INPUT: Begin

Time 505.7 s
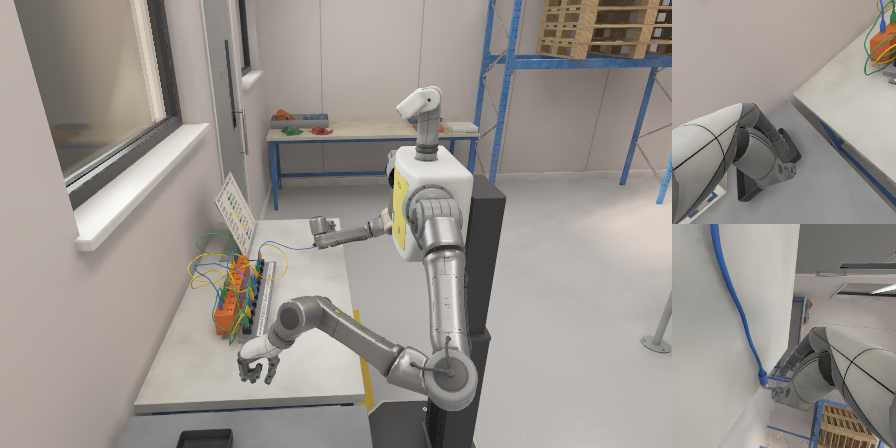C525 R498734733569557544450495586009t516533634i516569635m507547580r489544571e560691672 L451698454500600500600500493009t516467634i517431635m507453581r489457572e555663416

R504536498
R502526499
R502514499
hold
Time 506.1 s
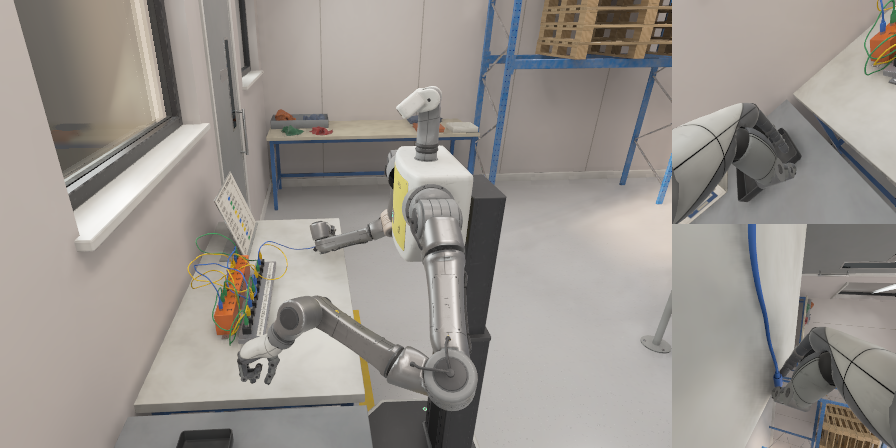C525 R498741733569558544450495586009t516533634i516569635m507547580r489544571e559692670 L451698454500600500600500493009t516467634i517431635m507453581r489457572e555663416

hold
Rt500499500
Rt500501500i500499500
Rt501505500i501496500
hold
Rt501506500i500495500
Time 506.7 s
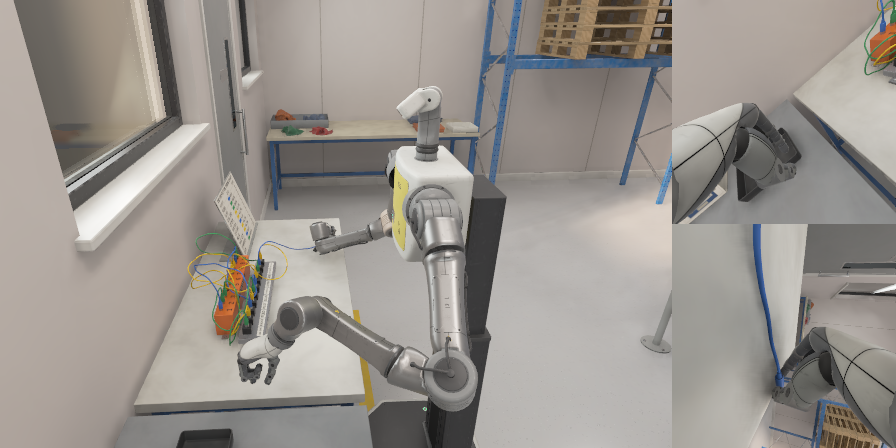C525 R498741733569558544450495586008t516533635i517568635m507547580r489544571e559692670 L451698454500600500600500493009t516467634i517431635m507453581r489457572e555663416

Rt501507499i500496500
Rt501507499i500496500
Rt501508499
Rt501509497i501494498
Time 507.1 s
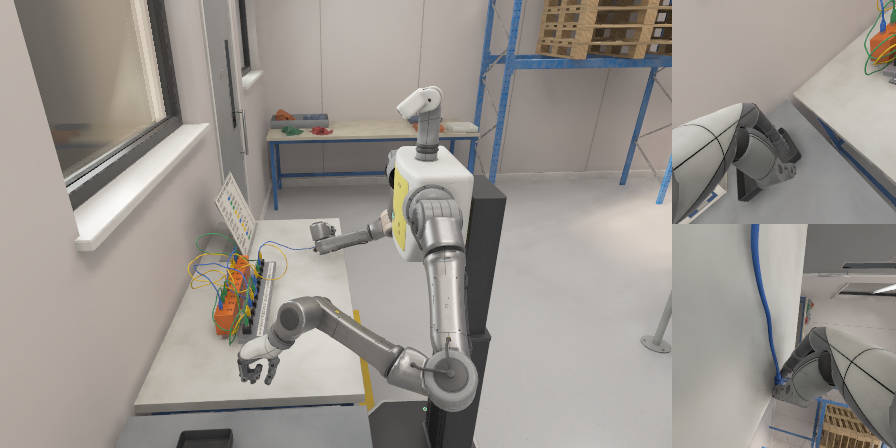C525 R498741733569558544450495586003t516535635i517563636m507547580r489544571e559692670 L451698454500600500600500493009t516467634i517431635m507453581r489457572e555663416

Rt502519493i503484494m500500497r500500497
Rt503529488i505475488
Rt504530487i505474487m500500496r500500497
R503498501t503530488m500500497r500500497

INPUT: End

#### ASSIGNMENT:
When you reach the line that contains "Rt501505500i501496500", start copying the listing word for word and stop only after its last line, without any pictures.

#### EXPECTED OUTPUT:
Rt501505500i501496500
hold
Rt501506500i500495500
Time 506.7 s
C525 R498741733569558544450495586008t516533635i517568635m507547580r489544571e559692670 L451698454500600500600500493009t516467634i517431635m507453581r489457572e555663416

Rt501507499i500496500
Rt501507499i500496500
Rt501508499
Rt501509497i501494498
Time 507.1 s
C525 R498741733569558544450495586003t516535635i517563636m507547580r489544571e559692670 L451698454500600500600500493009t516467634i517431635m507453581r489457572e555663416

Rt502519493i503484494m500500497r500500497
Rt503529488i505475488
Rt504530487i505474487m500500496r500500497
R503498501t503530488m500500497r500500497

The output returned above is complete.